Housing crisis: Retired Brits twice as likely to fund their children’s home deposits
RETIRED parents in Britain are twice as likely to fund their children’s home deposits than their counterparts in other English-speaking countries, with London pensioners even more likely to support their offspring.
Putting the housing affordability gap into stark relief, research commissioned by payments provider UKForex showed that out of 1,135 British retirees surveyed, 27 per cent have helped their children with a deposit for a house.

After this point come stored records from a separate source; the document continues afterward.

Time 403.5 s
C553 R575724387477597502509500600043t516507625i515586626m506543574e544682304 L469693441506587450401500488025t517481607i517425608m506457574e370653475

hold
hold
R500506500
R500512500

This is compared to an average of 18 per cent in Australia, Canada, the US and New Zealand.
The average UK house price is now £296,549, more than 10 times the average salary of £27,200, making it increasingly difficult for first time buyers to get onto the property ladder without support.
In the capital, where a shortage of housing and a dense population have made property prices skyrocket far more than across the rest of the UK, 33 per cent of pensioners have helped their grown children with a deposit.
Read more: London house prices broke the £600,000 mark for the first time in April
Londoners are also more than twice as likely to pay their adult children’s rent or mortgage, equating to 32 per cent of respondents compared to the national average of 15 per cent.
High rents mean that it is often difficult for young would-be buyers to save money, leading many to live at home with their parents. 26 per cent of retirees said that their adult children live at home, with this rising to a third of all retired parents in London.
Read more: Six reasons why London's property market won't collapse
Conversely, while their children are struggling to get on the ladder, their parents are far more comfortable. 73 per cent own property with no mortgage, while 12 per cent own second properties.
“Housing affordability in the UK has become a significant challenge, with politicians of all stripes seeking solutions,” said Stephanie McMahon, head of research at estate agents Strutt & Parker.
“It is no surprise, therefore, that British parents seek to subsidise their children’s house purchases.
“Interestingly, our own analysis indicates that relatively limited numbers of people are selling their properties to support children or relatives, although the figure is growing (8 per cent in 2013; 11 per cent in 2014).
“We would also anticipate that parents are taking equity out of their homes without necessarily selling them.”